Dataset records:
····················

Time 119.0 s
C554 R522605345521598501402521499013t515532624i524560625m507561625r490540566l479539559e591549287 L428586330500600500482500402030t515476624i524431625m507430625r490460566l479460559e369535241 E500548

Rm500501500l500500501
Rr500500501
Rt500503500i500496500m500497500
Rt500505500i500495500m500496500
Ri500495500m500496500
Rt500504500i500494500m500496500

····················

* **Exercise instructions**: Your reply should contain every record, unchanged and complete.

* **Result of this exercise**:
Time 119.0 s
C554 R522605345521598501402521499013t515532624i524560625m507561625r490540566l479539559e591549287 L428586330500600500482500402030t515476624i524431625m507430625r490460566l479460559e369535241 E500548

Rm500501500l500500501
Rr500500501
Rt500503500i500496500m500497500
Rt500505500i500495500m500496500
Ri500495500m500496500
Rt500504500i500494500m500496500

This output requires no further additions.